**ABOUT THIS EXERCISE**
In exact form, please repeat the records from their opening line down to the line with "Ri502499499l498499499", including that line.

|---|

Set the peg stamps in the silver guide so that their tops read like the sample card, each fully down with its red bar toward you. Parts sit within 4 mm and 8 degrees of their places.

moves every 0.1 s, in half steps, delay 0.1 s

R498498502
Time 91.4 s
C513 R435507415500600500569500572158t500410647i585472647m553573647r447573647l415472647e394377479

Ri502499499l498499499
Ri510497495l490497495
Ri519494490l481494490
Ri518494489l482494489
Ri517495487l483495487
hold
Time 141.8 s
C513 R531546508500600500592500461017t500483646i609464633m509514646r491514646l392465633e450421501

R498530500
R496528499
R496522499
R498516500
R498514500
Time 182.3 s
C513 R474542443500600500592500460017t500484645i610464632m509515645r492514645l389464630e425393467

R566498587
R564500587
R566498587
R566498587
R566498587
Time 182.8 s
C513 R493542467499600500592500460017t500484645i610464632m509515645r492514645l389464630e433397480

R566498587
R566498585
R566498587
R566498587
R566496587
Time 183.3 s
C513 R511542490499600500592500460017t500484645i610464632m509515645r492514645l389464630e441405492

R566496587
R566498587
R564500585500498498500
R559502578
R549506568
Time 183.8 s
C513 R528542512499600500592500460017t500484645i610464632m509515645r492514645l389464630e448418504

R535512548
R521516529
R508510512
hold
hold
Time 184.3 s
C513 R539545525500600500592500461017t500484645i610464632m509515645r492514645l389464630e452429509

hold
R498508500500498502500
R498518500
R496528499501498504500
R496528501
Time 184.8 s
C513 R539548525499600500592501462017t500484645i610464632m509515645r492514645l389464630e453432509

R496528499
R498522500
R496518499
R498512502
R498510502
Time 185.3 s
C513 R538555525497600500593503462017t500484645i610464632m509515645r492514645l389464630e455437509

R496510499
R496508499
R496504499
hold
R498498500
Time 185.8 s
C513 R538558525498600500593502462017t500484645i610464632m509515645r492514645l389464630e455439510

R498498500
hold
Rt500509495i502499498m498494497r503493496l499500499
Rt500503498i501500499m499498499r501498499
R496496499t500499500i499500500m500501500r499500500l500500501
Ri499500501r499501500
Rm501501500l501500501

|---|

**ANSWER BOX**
Set the peg stamps in the silver guide so that their tops read like the sample card, each fully down with its red bar toward you. Parts sit within 4 mm and 8 degrees of their places.

moves every 0.1 s, in half steps, delay 0.1 s

R498498502
Time 91.4 s
C513 R435507415500600500569500572158t500410647i585472647m553573647r447573647l415472647e394377479

Ri502499499l498499499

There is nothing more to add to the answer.